Governance, Education Pre K-12
January 24th, 2014 3 Minute Read Issue Brief by E. J. McMahon

Pre-Retroactive Pay Raises

Mayor Bill de Blasio said the city’s current round of collective bargaining “may be the hardest assignment that anyone in the history of labor relations in this city has taken on.”

The new mayor will have to reach contract agreement with 152 different unions representing nearly 300,000 municipal employees (see Appendix for a breakdown of unions and average salaries). The budgetary stakes will be highest for the largest of those unions, the 116,000-member United Federation of Teachers (UFT). While the city’s contracts with its other major unions expired in 2010 and 2011, the UFT agreement expired in October 2009, and the last base salary increase for teachers took effect in May 2008.

In a union catchphrase widely echoed by the news media, UFT members—including more than 80,000 teachers—have been "working without a contract" longer than any other city employees. A contract giving teachers the same 4 percent annual raises granted to other unions in the 2008-10 round of collective bargaining would add $3.5 billion to the 2014 budget, the Citizens Budget Commission estimated.[1] Billions more would flow from giving UFT and other unions additional "retro" pay for subsequent years, broadening the expense base for additional raises going forward. Going forward, each additional percentage point increase for all city workers would cost about $300 million a year, according to an estimate issued by the Office of Management and Budget before Mayor Bloomberg left office.

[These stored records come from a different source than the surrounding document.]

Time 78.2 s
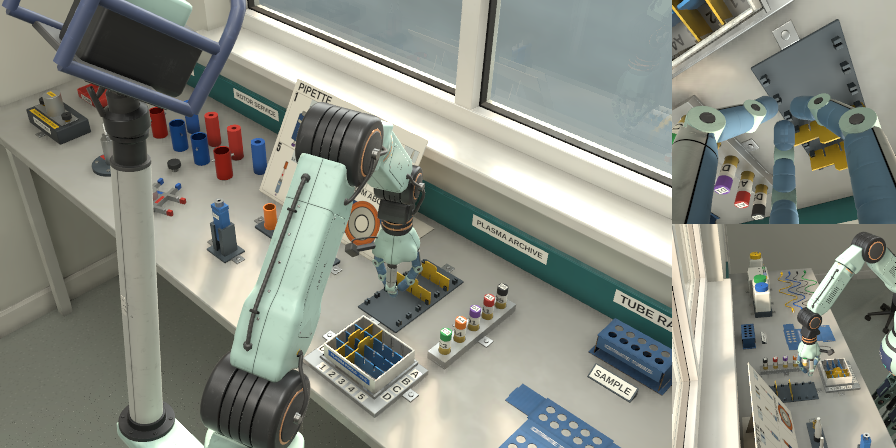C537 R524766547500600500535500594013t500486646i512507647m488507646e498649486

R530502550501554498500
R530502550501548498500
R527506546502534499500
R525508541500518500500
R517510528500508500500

But for teachers, in particular, working without a contract doesn’t amount to working without any pay raises. Thanks to the Triborough Amendment, a state law requiring all contract provisions to remain in effect until a new agreement is reached, a sizable majority of teachers received salary increases during the first four years after the last UFT contract expired.[2]

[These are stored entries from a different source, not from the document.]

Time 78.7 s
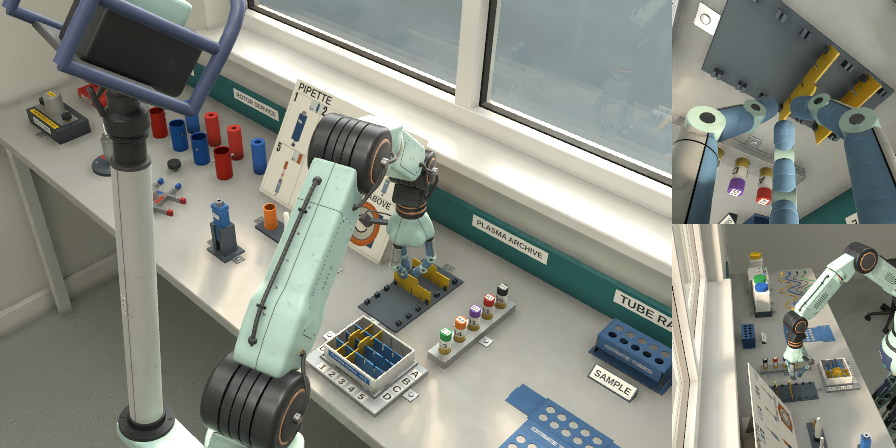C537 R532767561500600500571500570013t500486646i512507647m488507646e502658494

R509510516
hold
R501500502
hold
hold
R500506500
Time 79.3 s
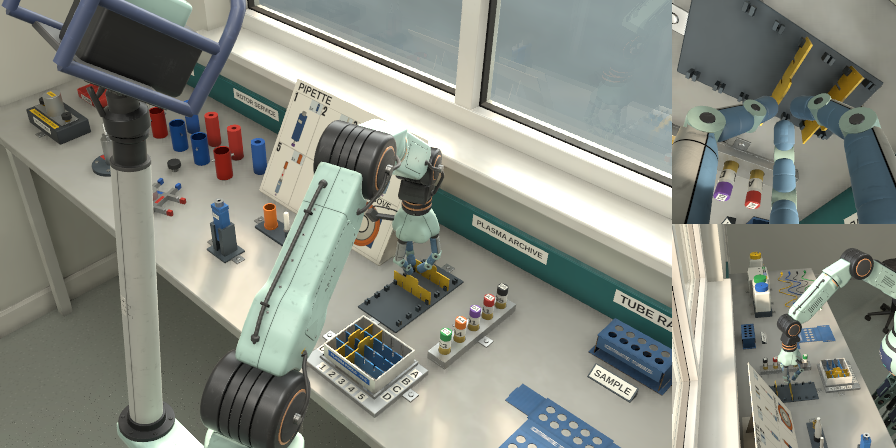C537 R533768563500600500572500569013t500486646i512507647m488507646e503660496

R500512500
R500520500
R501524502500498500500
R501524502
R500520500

This paper draws on five years of actual city payrolls to calculate the fiscal impact of Triborough-driven pay hikes for teachers continuously employed by the city from 2009 to 2013, as well as teachers hired since 2009 but continuously employed since then. Key findings:

  • Salary increases during the period totaled $1.2 billion, adding $469 million to city operating costs for 2013 alone.
  • For the 57,983 teachers who had not already risen to the top of the pay scale by 2009, average salaries rose over the next four years by an average of $8,086—or nearly 12 percent. The average annual raise of 2.8 percent outpaced the local inflation rate, which averaged 2 percent during the same period.
  • Including pension contributions and payroll taxes, total compensation for teachers continuously employed during this period increased by $932 million a year, with a cumulative four-year increase of $2.1 billion.

For most current teachers, a retroactive increase won’t end a pay raise drought. Rather, it will compound the value of step and longevity increases already paid by the city.

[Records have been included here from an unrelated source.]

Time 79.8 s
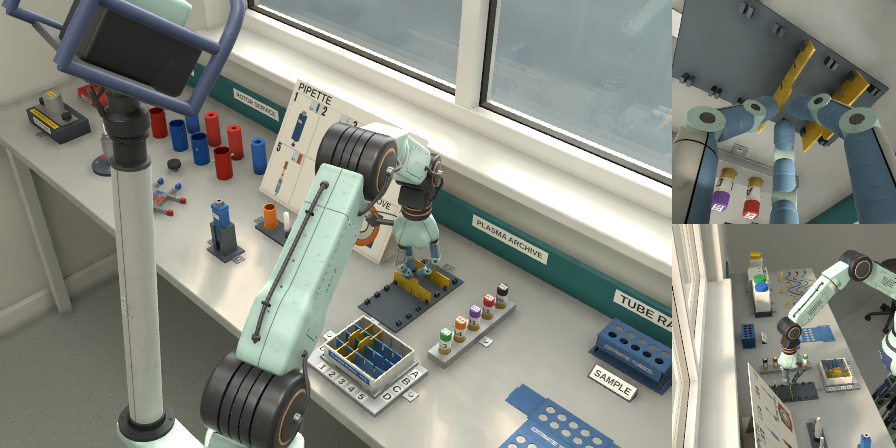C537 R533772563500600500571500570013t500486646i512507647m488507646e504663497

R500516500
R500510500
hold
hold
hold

In the coming months, Mayor de Blasio will need to bargain complex trade-offs with the UFT and other city unions to hold compensation costs at a level the city can afford. But in all cases, the city should insist on contractual provisions suspending further pay increases after the next collective bargaining agreements expire. This will give unions greater incentive to come to the table and avoid working without a contract in the future.